= Global Explorer ROV =

Deep water science and survey remotely operated vehicle

Global Explorer ROV

Global Explorer ROV is a unique deep water remotely operated vehicle that has made numerous dives below 9,000 ft on science and survey expeditions for National Geographic, the National Oceanographic and Atmospheric Administration (NOAA) and other research organizations. It was designed and built by Chris Nicholson of Deep Sea Systems International, Inc. of Falmouth, Massachusetts.

==Expeditions==

=== 2001 Loch Ness Science Survey ===

Dr. Robert Rines organized an expedition to search for the Loch Ness Monster using the Global Explorer ROV to obtain underwater images. The search did not find the Monster but did photograph an image on the bottom that looked like a large dead animal.

=== 2002 Arctic Ocean ===

On the NOAA's Arctic Exploration 2002, Global Explorer ROV dove to the bottom of the Canada Basin and collected live specimens down through the water column. The ROV also obtained digital still photographs and video of sea life. This was the first ever census of marine life throughout the entire water column from the surface of the ice to the seafloor.

=== 2003 Loch Ness Science Survey ===

Dr.
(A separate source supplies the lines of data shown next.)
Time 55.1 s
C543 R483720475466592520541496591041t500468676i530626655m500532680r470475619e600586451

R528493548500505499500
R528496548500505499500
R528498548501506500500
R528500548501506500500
Robert Rines worked to find the Loch Ness Monster on a second expedition with the Global Explorer ROV. This mission also ended without any success finding the Monster.

=== 2005 Arctic Ocean ===

Global Explorer ROV was the key tool used on the NOAA's Hidden Ocean Arctic 2005 expedition. Live specimens were obtained down to 9,000 feet and high definition video and still images.

=== 2007 USS Grunion ===

In August, 2007, Global Explorer ROV was instrumental in locating the submarine , which, with 70 men on board, disappeared during World War II and had been listed by the US Navy as "missing in action, cause unknown". The expedition to locate the submarine was financed and arranged by the family of the commander of USS Grunion, Lieutenant Commander Mannert L. Abele.

=== 2007 Celebes Sea ===

In September and October 2007, Global Explorer ROV joined NOAA and National Geographic on an expedition to the unexplored depths of the Celebes Sea, south of the Philippine Islands. The ROV was equipped with a high definition (HD) color video camera, a digital still camera, a 12-chambered suction sampler, and static canister samplers.

The Global Explorer ROV was the star of the expedition. In strong currents, it collected live specimens as well as photographs and video of unusual and unfamiliar specimens.